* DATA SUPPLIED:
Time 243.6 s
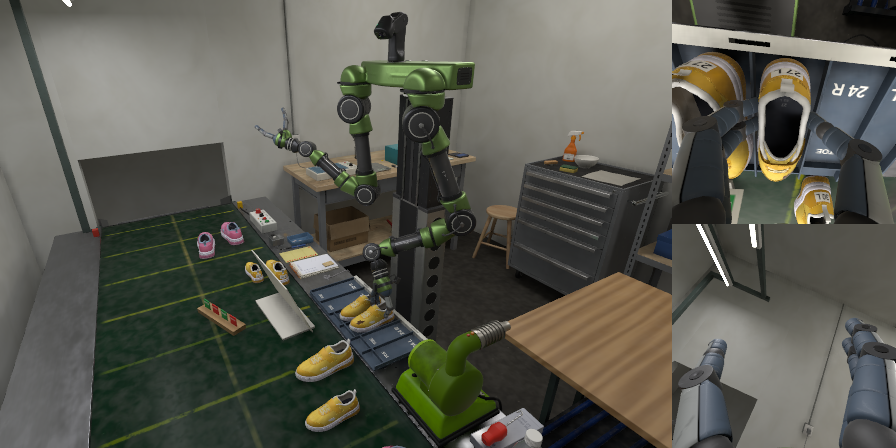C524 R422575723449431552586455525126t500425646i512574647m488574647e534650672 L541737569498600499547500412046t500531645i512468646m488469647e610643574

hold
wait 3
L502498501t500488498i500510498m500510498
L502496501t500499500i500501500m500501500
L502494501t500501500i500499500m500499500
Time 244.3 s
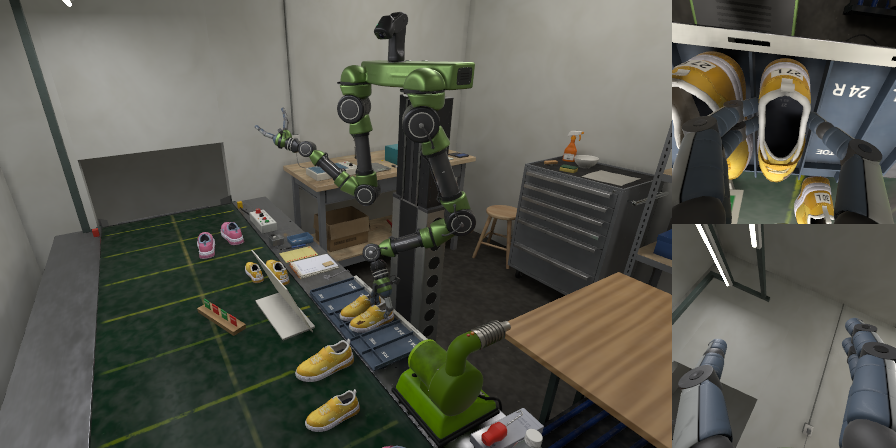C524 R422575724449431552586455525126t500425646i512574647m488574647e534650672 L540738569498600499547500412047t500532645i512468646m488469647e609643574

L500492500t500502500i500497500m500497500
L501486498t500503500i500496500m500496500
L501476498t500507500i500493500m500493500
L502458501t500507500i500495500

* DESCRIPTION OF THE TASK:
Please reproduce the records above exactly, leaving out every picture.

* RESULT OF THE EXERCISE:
Time 243.6 s
C524 R422575723449431552586455525126t500425646i512574647m488574647e534650672 L541737569498600499547500412046t500531645i512468646m488469647e610643574

hold
wait 3
L502498501t500488498i500510498m500510498
L502496501t500499500i500501500m500501500
L502494501t500501500i500499500m500499500
Time 244.3 s
C524 R422575724449431552586455525126t500425646i512574647m488574647e534650672 L540738569498600499547500412047t500532645i512468646m488469647e609643574

L500492500t500502500i500497500m500497500
L501486498t500503500i500496500m500496500
L501476498t500507500i500493500m500493500
L502458501t500507500i500495500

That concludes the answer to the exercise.